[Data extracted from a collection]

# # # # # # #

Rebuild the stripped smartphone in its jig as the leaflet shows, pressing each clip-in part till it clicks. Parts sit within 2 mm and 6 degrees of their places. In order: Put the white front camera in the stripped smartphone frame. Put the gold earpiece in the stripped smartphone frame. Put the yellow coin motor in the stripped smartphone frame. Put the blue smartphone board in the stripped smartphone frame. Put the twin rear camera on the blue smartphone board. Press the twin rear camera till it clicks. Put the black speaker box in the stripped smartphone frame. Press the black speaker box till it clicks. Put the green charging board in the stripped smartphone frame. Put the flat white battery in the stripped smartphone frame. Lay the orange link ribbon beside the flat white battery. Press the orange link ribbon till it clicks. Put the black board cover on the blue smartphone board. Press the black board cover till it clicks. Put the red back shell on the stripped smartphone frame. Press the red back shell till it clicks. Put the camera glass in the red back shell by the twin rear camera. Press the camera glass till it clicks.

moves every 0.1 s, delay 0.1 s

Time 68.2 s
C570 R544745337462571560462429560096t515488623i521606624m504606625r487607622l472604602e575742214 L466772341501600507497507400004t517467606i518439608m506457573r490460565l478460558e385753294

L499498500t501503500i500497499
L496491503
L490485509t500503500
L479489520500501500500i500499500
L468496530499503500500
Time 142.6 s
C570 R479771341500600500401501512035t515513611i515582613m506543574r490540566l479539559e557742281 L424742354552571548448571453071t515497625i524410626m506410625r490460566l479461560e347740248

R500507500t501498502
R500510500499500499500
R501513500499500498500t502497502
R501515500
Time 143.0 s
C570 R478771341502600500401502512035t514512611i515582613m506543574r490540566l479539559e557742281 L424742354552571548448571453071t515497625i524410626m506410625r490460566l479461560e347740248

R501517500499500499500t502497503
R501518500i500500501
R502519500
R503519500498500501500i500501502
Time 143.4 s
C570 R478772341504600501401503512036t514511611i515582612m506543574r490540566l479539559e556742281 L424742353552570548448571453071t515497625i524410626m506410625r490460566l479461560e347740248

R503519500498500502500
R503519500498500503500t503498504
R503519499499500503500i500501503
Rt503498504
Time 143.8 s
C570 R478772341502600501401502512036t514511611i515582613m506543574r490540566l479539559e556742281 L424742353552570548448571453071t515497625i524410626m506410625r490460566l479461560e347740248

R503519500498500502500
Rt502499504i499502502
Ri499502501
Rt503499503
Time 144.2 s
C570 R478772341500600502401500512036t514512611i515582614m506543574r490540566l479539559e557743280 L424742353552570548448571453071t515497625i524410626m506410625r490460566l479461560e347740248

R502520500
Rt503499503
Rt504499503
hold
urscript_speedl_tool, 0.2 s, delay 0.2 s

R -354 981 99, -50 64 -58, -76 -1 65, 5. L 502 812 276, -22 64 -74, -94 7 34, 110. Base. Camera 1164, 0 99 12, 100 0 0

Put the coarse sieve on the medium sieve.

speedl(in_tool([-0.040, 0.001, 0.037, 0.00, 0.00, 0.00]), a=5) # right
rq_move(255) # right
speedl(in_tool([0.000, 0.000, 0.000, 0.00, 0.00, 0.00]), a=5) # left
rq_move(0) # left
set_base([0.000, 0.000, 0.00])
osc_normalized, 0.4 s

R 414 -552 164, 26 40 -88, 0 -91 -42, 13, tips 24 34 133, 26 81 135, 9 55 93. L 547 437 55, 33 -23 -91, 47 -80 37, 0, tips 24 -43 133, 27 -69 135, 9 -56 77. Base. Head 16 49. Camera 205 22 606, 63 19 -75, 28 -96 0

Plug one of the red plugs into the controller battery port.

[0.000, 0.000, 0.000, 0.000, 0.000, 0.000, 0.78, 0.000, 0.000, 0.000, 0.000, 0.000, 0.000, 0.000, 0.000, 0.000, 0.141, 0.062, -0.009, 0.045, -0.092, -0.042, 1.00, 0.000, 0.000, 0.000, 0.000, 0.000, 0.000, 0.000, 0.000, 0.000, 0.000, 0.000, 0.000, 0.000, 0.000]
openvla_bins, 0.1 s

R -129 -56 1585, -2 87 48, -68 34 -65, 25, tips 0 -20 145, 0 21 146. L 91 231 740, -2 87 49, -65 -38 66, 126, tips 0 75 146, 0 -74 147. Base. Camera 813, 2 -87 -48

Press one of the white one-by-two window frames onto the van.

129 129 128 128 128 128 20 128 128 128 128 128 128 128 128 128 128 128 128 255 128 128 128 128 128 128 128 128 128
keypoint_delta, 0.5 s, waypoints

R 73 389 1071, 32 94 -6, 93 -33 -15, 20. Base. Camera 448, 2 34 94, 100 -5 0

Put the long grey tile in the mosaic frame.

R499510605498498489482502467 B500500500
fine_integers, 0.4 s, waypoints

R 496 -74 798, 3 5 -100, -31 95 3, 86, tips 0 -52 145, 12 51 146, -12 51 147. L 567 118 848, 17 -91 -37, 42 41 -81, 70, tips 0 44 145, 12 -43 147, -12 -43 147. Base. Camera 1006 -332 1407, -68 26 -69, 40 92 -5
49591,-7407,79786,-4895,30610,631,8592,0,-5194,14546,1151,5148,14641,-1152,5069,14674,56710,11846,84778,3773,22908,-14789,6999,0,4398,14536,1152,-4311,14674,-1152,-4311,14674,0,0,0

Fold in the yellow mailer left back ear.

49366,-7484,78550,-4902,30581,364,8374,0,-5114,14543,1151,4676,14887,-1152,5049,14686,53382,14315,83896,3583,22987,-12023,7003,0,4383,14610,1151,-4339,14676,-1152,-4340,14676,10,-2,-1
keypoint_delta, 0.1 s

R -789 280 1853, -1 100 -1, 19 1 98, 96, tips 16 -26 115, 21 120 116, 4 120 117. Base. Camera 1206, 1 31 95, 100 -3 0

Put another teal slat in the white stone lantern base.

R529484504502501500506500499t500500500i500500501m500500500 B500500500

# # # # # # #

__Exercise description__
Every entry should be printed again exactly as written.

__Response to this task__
Rebuild the stripped smartphone in its jig as the leaflet shows, pressing each clip-in part till it clicks. Parts sit within 2 mm and 6 degrees of their places. In order: Put the white front camera in the stripped smartphone frame. Put the gold earpiece in the stripped smartphone frame. Put the yellow coin motor in the stripped smartphone frame. Put the blue smartphone board in the stripped smartphone frame. Put the twin rear camera on the blue smartphone board. Press the twin rear camera till it clicks. Put the black speaker box in the stripped smartphone frame. Press the black speaker box till it clicks. Put the green charging board in the stripped smartphone frame. Put the flat white battery in the stripped smartphone frame. Lay the orange link ribbon beside the flat white battery. Press the orange link ribbon till it clicks. Put the black board cover on the blue smartphone board. Press the black board cover till it clicks. Put the red back shell on the stripped smartphone frame. Press the red back shell till it clicks. Put the camera glass in the red back shell by the twin rear camera. Press the camera glass till it clicks.

moves every 0.1 s, delay 0.1 s

Time 68.2 s
C570 R544745337462571560462429560096t515488623i521606624m504606625r487607622l472604602e575742214 L466772341501600507497507400004t517467606i518439608m506457573r490460565l478460558e385753294

L499498500t501503500i500497499
L496491503
L490485509t500503500
L479489520500501500500i500499500
L468496530499503500500
Time 142.6 s
C570 R479771341500600500401501512035t515513611i515582613m506543574r490540566l479539559e557742281 L424742354552571548448571453071t515497625i524410626m506410625r490460566l479461560e347740248

R500507500t501498502
R500510500499500499500
R501513500499500498500t502497502
R501515500
Time 143.0 s
C570 R478771341502600500401502512035t514512611i515582613m506543574r490540566l479539559e557742281 L424742354552571548448571453071t515497625i524410626m506410625r490460566l479461560e347740248

R501517500499500499500t502497503
R501518500i500500501
R502519500
R503519500498500501500i500501502
Time 143.4 s
C570 R478772341504600501401503512036t514511611i515582612m506543574r490540566l479539559e556742281 L424742353552570548448571453071t515497625i524410626m506410625r490460566l479461560e347740248

R503519500498500502500
R503519500498500503500t503498504
R503519499499500503500i500501503
Rt503498504
Time 143.8 s
C570 R478772341502600501401502512036t514511611i515582613m506543574r490540566l479539559e556742281 L424742353552570548448571453071t515497625i524410626m506410625r490460566l479461560e347740248

R503519500498500502500
Rt502499504i499502502
Ri499502501
Rt503499503
Time 144.2 s
C570 R478772341500600502401500512036t514512611i515582614m506543574r490540566l479539559e557743280 L424742353552570548448571453071t515497625i524410626m506410625r490460566l479461560e347740248

R502520500
Rt503499503
Rt504499503
hold
urscript_speedl_tool, 0.2 s, delay 0.2 s

R -354 981 99, -50 64 -58, -76 -1 65, 5. L 502 812 276, -22 64 -74, -94 7 34, 110. Base. Camera 1164, 0 99 12, 100 0 0

Put the coarse sieve on the medium sieve.

speedl(in_tool([-0.040, 0.001, 0.037, 0.00, 0.00, 0.00]), a=5) # right
rq_move(255) # right
speedl(in_tool([0.000, 0.000, 0.000, 0.00, 0.00, 0.00]), a=5) # left
rq_move(0) # left
set_base([0.000, 0.000, 0.00])
osc_normalized, 0.4 s

R 414 -552 164, 26 40 -88, 0 -91 -42, 13, tips 24 34 133, 26 81 135, 9 55 93. L 547 437 55, 33 -23 -91, 47 -80 37, 0, tips 24 -43 133, 27 -69 135, 9 -56 77. Base. Head 16 49. Camera 205 22 606, 63 19 -75, 28 -96 0

Plug one of the red plugs into the controller battery port.

[0.000, 0.000, 0.000, 0.000, 0.000, 0.000, 0.78, 0.000, 0.000, 0.000, 0.000, 0.000, 0.000, 0.000, 0.000, 0.000, 0.141, 0.062, -0.009, 0.045, -0.092, -0.042, 1.00, 0.000, 0.000, 0.000, 0.000, 0.000, 0.000, 0.000, 0.000, 0.000, 0.000, 0.000, 0.000, 0.000, 0.000]
openvla_bins, 0.1 s

R -129 -56 1585, -2 87 48, -68 34 -65, 25, tips 0 -20 145, 0 21 146. L 91 231 740, -2 87 49, -65 -38 66, 126, tips 0 75 146, 0 -74 147. Base. Camera 813, 2 -87 -48

Press one of the white one-by-two window frames onto the van.

129 129 128 128 128 128 20 128 128 128 128 128 128 128 128 128 128 128 128 255 128 128 128 128 128 128 128 128 128
keypoint_delta, 0.5 s, waypoints

R 73 389 1071, 32 94 -6, 93 -33 -15, 20. Base. Camera 448, 2 34 94, 100 -5 0

Put the long grey tile in the mosaic frame.

R499510605498498489482502467 B500500500
fine_integers, 0.4 s, waypoints

R 496 -74 798, 3 5 -100, -31 95 3, 86, tips 0 -52 145, 12 51 146, -12 51 147. L 567 118 848, 17 -91 -37, 42 41 -81, 70, tips 0 44 145, 12 -43 147, -12 -43 147. Base. Camera 1006 -332 1407, -68 26 -69, 40 92 -5
49591,-7407,79786,-4895,30610,631,8592,0,-5194,14546,1151,5148,14641,-1152,5069,14674,56710,11846,84778,3773,22908,-14789,6999,0,4398,14536,1152,-4311,14674,-1152,-4311,14674,0,0,0

Fold in the yellow mailer left back ear.

49366,-7484,78550,-4902,30581,364,8374,0,-5114,14543,1151,4676,14887,-1152,5049,14686,53382,14315,83896,3583,22987,-12023,7003,0,4383,14610,1151,-4339,14676,-1152,-4340,14676,10,-2,-1
keypoint_delta, 0.1 s

R -789 280 1853, -1 100 -1, 19 1 98, 96, tips 16 -26 115, 21 120 116, 4 120 117. Base. Camera 1206, 1 31 95, 100 -3 0

Put another teal slat in the white stone lantern base.

R529484504502501500506500499t500500500i500500501m500500500 B500500500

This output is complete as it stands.